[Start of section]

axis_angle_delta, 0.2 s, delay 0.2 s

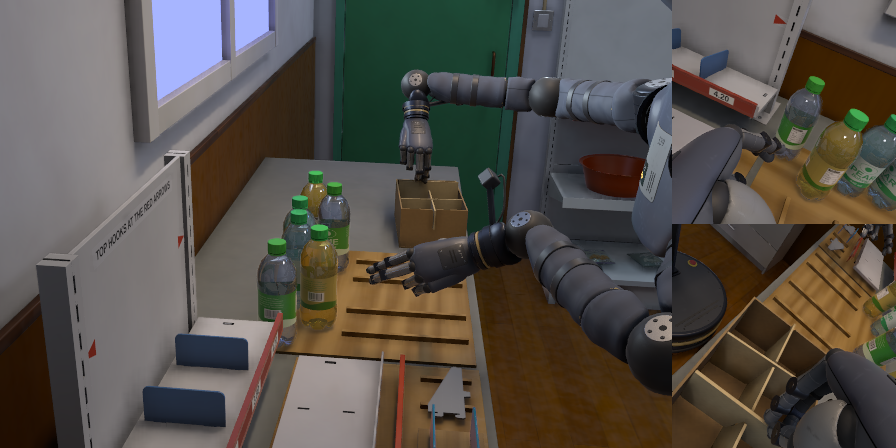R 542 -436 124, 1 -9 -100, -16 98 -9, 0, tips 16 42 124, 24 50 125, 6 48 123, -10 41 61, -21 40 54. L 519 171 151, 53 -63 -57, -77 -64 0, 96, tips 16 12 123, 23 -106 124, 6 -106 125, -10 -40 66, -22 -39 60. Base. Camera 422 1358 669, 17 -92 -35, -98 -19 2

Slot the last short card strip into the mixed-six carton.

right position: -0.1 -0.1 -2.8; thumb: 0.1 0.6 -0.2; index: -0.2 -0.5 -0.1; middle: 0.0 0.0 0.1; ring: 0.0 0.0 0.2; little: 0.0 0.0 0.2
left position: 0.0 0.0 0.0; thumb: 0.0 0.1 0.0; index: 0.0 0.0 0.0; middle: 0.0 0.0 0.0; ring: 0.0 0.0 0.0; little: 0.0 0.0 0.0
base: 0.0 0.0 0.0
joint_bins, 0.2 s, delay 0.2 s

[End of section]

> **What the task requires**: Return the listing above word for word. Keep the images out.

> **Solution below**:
axis_angle_delta, 0.2 s, delay 0.2 s

R 542 -436 124, 1 -9 -100, -16 98 -9, 0, tips 16 42 124, 24 50 125, 6 48 123, -10 41 61, -21 40 54. L 519 171 151, 53 -63 -57, -77 -64 0, 96, tips 16 12 123, 23 -106 124, 6 -106 125, -10 -40 66, -22 -39 60. Base. Camera 422 1358 669, 17 -92 -35, -98 -19 2

Slot the last short card strip into the mixed-six carton.

right position: -0.1 -0.1 -2.8; thumb: 0.1 0.6 -0.2; index: -0.2 -0.5 -0.1; middle: 0.0 0.0 0.1; ring: 0.0 0.0 0.2; little: 0.0 0.0 0.2
left position: 0.0 0.0 0.0; thumb: 0.0 0.1 0.0; index: 0.0 0.0 0.0; middle: 0.0 0.0 0.0; ring: 0.0 0.0 0.0; little: 0.0 0.0 0.0
base: 0.0 0.0 0.0
joint_bins, 0.2 s, delay 0.2 s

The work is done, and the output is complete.